How “just do it” might be stopping you in your tracks—especially if you’re an introvert

You have an idea to make the world a better place. So just do it, right? Well, that’s often easier said than done, especially for introverts. Here are three strategies to help you work with—not against—your introversion to make things happen.


Introverts: slow down to get ahead
(photo courtesy Herr Olsen, Flickr Creative Commons)

Has this ever happened to you?

You take on the task of brainstorming big-picture ideas that you want to bring to life in a powerful way. You devote time to making a long list of possibilities. And in those moments of inspiration, you create multiple intentions that all feel equally important, equally urgent. That urgency causes you to rapidly shift gears; your thoughts jump to how to translate those ideas into tangible outcomes or actions. That’s when the flow stops, and your inspiration right along with it.

Goodbye, creativity… hello, resistance.

We’ve all experienced this at some point, and I’d venture to guess that introverts—those who gain energy from solitude and feel drained by prolonged social interaction—have felt it more than most.

As an introvert, I love the inner world of ideas, more than I tend to love the outer world of actions. That inclination is neither good nor bad; it’s just how I’m wired. The challenge comes when I start being manipulated by our “Just do it!,” externally-motivated culture. In feeling pressure to DO my ideas (turn ideas into actions), I sometimes push aside my deep need to BE with my ideas, to let them settle in and expand and take shape.

Many people—usually extroverts—believe the introvert’s love of thinking means that we’re not doers at all. So introverts try to counter that false perception by acting before we’re ready. The result? Instead of giving our ideas space to breathe, we become obsessed with how they’ll fit into a spreadsheet or grant application. We end up feeling stuck, lacking inspiration, and being overwhelmed—all red flags that pop up when we don’t honor our need to think before we act.

If you have great ideas but get stuck on implementation, consider your readiness for action: there’s a chance you’re not really stuck at all; maybe you’re simply getting ahead of yourself.
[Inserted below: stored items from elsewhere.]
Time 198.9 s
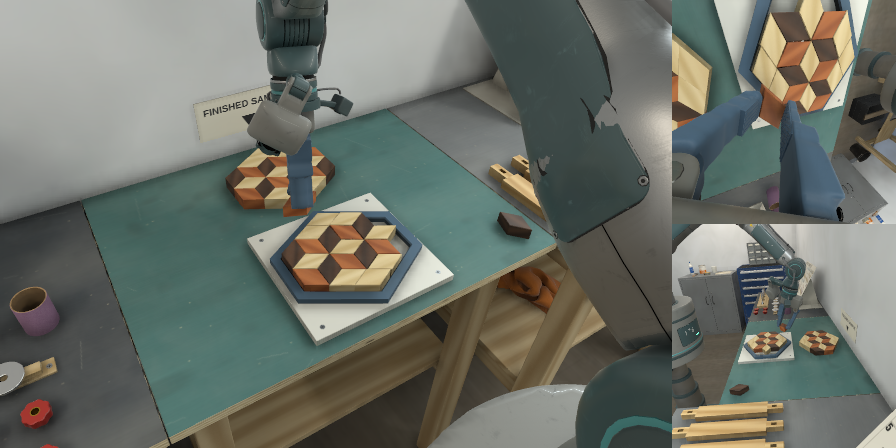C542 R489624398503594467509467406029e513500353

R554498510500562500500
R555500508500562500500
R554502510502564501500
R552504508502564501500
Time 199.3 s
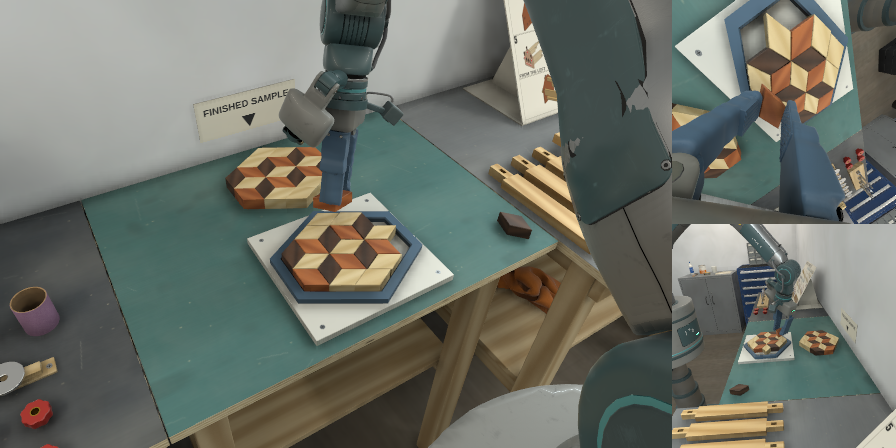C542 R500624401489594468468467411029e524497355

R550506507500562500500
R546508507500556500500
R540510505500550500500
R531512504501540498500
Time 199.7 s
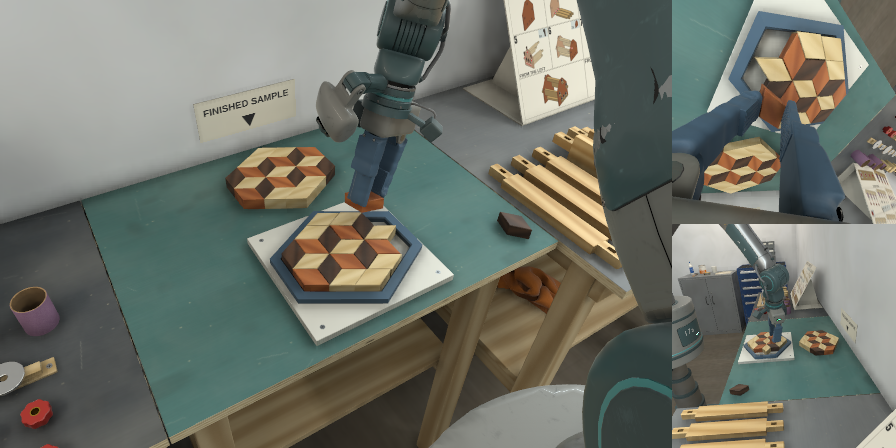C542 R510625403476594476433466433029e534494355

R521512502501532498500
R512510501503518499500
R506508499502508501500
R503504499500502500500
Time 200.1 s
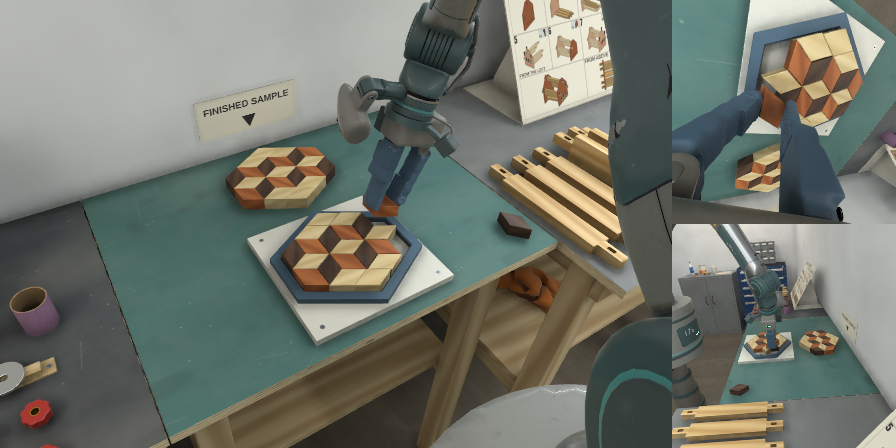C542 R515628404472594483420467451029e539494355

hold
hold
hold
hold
To gauge your readiness, take the time to notice where the pressure to “go, go, go!” is coming from. Is it from fear, or from confidence?
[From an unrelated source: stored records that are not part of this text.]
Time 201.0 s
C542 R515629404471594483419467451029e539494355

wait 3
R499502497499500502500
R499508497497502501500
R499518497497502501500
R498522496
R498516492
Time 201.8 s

Leading from fear (for instance, rushing to action because we’re afraid we won’t meet others’ expectations) cheats our process—and our vision—of much-needed time to develop and mature.

When you feel able to take small steps forward with a sense of confidence and abundance, then you know you’re ready.

Here are a few ways for in-our-heads introverts—or anyone who feels stuck—to balance the being with the doing:

1. Slow down.

Slowing down allows you to focus on putting one foot in front of the other, to do each necessary and very doable step before making the next move. Allow yourself space to sit with your ideas long enough that you can discern which ones are most important.

2. Listen carefully.

If we rush to doing, we miss the messages that come from our inner wisdom. Put your idea out there. Pause and listen to what comes back. Act on what you hear. Listen again. Make adjustments based on the feedback. Give yourself intentional space (days, not minutes) to simply listen.

3. Trust the process.

Sometimes, it’s hard to move to action when we get bogged down in uncertainties. It’s easier to stay in the theoretical, because reality is too unpredictable. But if we slow down and listen carefully, we create more space for the process to unfold as it should (not as we might force it to). And with each step forward that comes out of honoring our process, trust grows. We learn to trust that we can handle whatever happens.

We introverts are more likely to create a healthy balance of being and doing if we give ourselves space, solitude, and silence to hear our inner truth. Then we can hear it saying clearly:

Slow down.
Listen carefully.
Trust the process.


Beth Buelow was seven when she outlined the marketing plan for her first entrepreneurial venture, 23 when she learned she was an introvert, and 38 when, in 2010, she put the two together to create The Introvert Entrepreneur. She is a professional coach, blogger, podcaster, speaker, and author of Insight: Reflections on the Gifts of Being an Introvert. Find her on Facebook, Twitter, and LinkedIn.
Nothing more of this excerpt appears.